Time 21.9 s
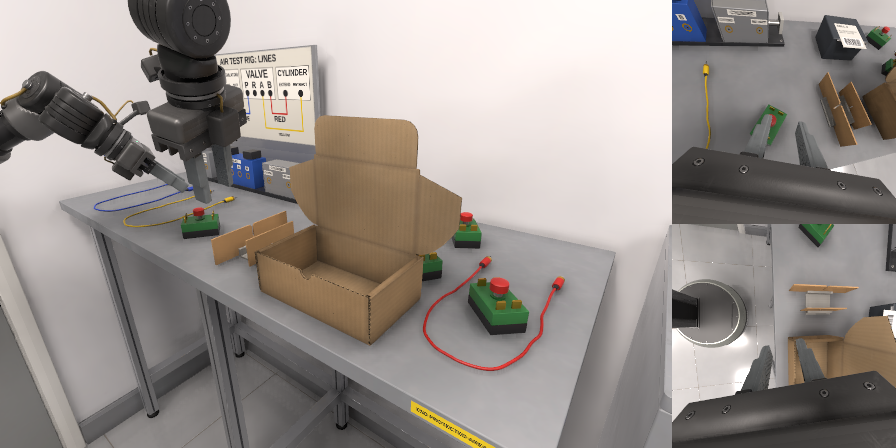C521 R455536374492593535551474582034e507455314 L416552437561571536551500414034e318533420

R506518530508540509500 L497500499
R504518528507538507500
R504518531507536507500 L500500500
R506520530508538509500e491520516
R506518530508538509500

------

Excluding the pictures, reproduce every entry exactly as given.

Time 21.9 s
C521 R455536374492593535551474582034e507455314 L416552437561571536551500414034e318533420

R506518530508540509500 L497500499
R504518528507538507500
R504518531507536507500 L500500500
R506520530508538509500e491520516
R506518530508538509500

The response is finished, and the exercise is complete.